Некоторые сюжеты соответствующих циклов явно заимствованы в позднейшее время у тонганцев, например сюжеты в № 29; какие-то линии возникают и в поэтическом фольклоре с введением христианства (ср. показательный в этом отношении прозаический текст о Нденгеи и Иегове, № 6).
В этой книге корпус меке не представлен (исключение составляют малые меке, приведенные выше, и относительно легко интерпретируемые меке "бытовых" жанров, данные кое-где в прозаическом тексте, а также в Приложении). Исследование фиджийских меке вообще — занятие довольно сложное, так как между разными районами архипелага имеются здесь значимые различия, и, может быть, еще не поздно понять их.
Прозаические тексты, из которых до нас дошли в основном рутинные тала-ноа (см. выше о различии туку-ни и тала-ноа), скудно сохранили те фольклорные линии, которые можно было бы возводить к культуре гончаров лапита; скорее эти линии скрыты в отдельных именах, доставшихся фиджийцам от их дальних предков, например в названиях звездного неба. Гончары лапита называли плеяды "маленькими глазами небес" или "гроздьями плодов", сравнивали Южный крест с птицей, улетающей от двух охотников, которые замахнулись на нее камнями, созвездие Быка — с гроздью плодов, Пояс Ориона — с плетеным четырехугольным опахалом или корзиной (ср. 12, с. 53-57, 297). Гиады представлялись им характерным треугольным парусом — известным на всех океанийских островах, — Большое Магелланово Облако они называли "домом изобилия" (который можно сравнить, пожалуй, с лукиановским Островом Блаженных), Малое — "домом голода и засухи" (появление этого "облака" на небе в ясную ночь — знак предстоящего неурожая); созвездие Южной Короны казалось им очагом, в котором разведен огонь. Пятна на Луне они сравнивали со стариком, плетущим длинную веревку, — лунным лучом спускается она на землю и если оборвется, оборвется с ней и жизнь людей, — и со старухой, склонившейся над очагом (очень похожий мотив, в котором представление о старике — хозяине жизни — и старухе — покровительнице очага — объединены в образе "старицы на луне", имеется у рапануйцев, см. [11, с. 76-78]). Современные океанийцы, в том числе фиджийцы, сохранили эти и другие названия небесных светил, по которым можно строить догадки о древнейших мифологических представлениях.
Наибольшее развитие фиджийский фольклор, несомненно, получил с появлением на островах "традиции Нденгеи и Луту-на-сомбасомба". Анализ мифов и легенд, вычленение тех или иных линий, затрудняется, конечно, и наложением позднейших влияний — сначала западнополинезийского, сказавшегося на духовной культуре фиджийского востока, затем европейского.

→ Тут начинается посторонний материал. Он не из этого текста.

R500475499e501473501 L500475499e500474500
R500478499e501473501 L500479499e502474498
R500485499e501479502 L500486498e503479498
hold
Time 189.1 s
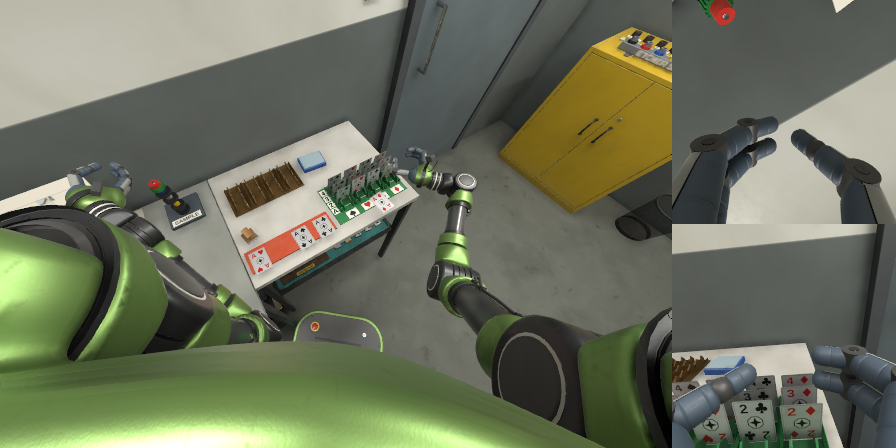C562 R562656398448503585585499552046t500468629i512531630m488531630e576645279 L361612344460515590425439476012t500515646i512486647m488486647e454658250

Если не принимать во внимание относительно недавнюю христианизацию фиджийцев, то следует признать, что их религия и сопутствующая ей мифология не переживали сколько-нибудь серьезных изменений. Непрерывность религиозной традиции и неразделенность (если угодно, недостаточная противопоставленность) сакрального и профанического объясняют естественную для мифологий Океании, и Фиджи в частности, недифференцированность фольклорных жанров. Выделять в фиджийском фольклоре мифы творения в противопоставлении мифам о предках или легенды в противопоставлении преданиям означает совершать насилие над материалом, подходя к нему с меркой европейского канона. Вероятно, более целесообразно согласиться, что в фиджийской прозаической традиции различаются тексты этиологического характера (по В. Я. Проппу), с их эпическим восприятием времени и сочетанием достоверного и фантастического (ср. [14, с. 122]); тексты исторического жанра, локализованные в пространстве и времени — на границе доистории и истории или в пределах последней; мифологические рассказы о духах (ср. [10, с. 174-176]), очень разнородные и особенно варьирующие от местности к местности. Конечно, даже претендующее на радикальность противопоставление исторического и неисторического, этиологического и неэтиологического "выручает" не во всех случаях: и в исторических рассказах велика доля вымысла (ср. № 94-100), а в рассказах о духах и исторических повествованиях нередки этиологические концовки (скажем, для рассказов о духах особенно характерно данное как бы попутно, невзначай объяснение некоторого конкретного обычая или причины, по которой две явусы навсегда связаны друг с другом). Перечисленные здесь жанры дополняются также сказками, причем большинство из них совсем не такого типа, к какому мы привыкли: они с трудом поддаются систематизации, и приложение к ним традиционных жанровых определений весьма условно. (Что касается "малых жанров — пословиц, поговорок, — то здесь они не рассматриваются; некоторые фиджийские загадки даны в Приложении.)